IndiGo has been India’s most profitable airline, recording a profit every year at a net level for the past decade.

It was a similar story at SpiceJet, which reported a Rs3.89 billion ($53.8 million) operating loss for the second quarter of 2018. This compared to the Rs1 billion operating profit it logged in the same period last year, and marked its first quarterly loss since 2015.

Higher oil prices and the sharp fall in the Indian Rand against the US dollar this year have combined at a time of continued capacity expansion in the Indian aviation market.

FlightGlobal schedules data shows seat capacity this December among India’s biggest operators is running 14% higher than the same month a year ago.
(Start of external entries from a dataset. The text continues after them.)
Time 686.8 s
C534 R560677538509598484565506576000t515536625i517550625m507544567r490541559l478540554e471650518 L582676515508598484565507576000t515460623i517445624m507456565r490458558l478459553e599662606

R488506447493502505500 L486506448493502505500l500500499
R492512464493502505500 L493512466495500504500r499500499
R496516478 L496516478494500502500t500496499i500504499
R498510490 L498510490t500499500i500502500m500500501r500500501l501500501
That includes a 28% increase at India’s biggest carrier by seat capacity, Indigo. Jet Airways is the only one of the seven carriers which will have lower capacity than a year ago.

Indian airline capacity Dec 18

While a recent sharp drop in the barrel price of Crude Oil - which is as of 19 November was back at early year levels in the mid-$60s range - there is little respite in additional capacity.

Indeed IndiGo will grow capacity even faster - by around 35%- in the quarter ending 31 December 2018. Speaking during an earnings call, the carrier's chief financial officer Rohit Philip explains that capacity increase is being driven by a ramp up in the number of A320neo it will receive in the coming quarter "to make up for the delays" in planned aircraft deliveries earlier in the year.

Philip acknolwedges the increase in capacity put pressure on unit revenues. "In this growth phase, when new capacity is being added, the RASK is generally lower as it takes time for new markets to mature," he says.

IndiGo senior advisor Gregory Taylor adds that it is taking a long-term view towards its planned network growth over the next two quarters. "Even though we have somewhat of a bubble in our capacity during these two quarters, we still are comfortable with our long-term capacity plans. We think we are on the right strategy to create value, not only for shareholders but for our customers," he says.

SpiceJet meanwhile will over the next quarter take delivery of 10 Boeing 737 Max aircraft and four Bombardier Q400 turboprops, with another eight 737 Max aircraft and four Q400s planned for the fourth quarter.

"With the crude prices taking a fall in this quarter, the profitable performance is expected to pick up during the next two to three quarters," it adds.

Jet Airways, which placed its own major follow-on order for Boeing 737 Max aircraft earlier this year, will itself take another six of the type of its second half. It though is using the aircraft to replace older 737s in the fleet, as part of its efficiencies measures.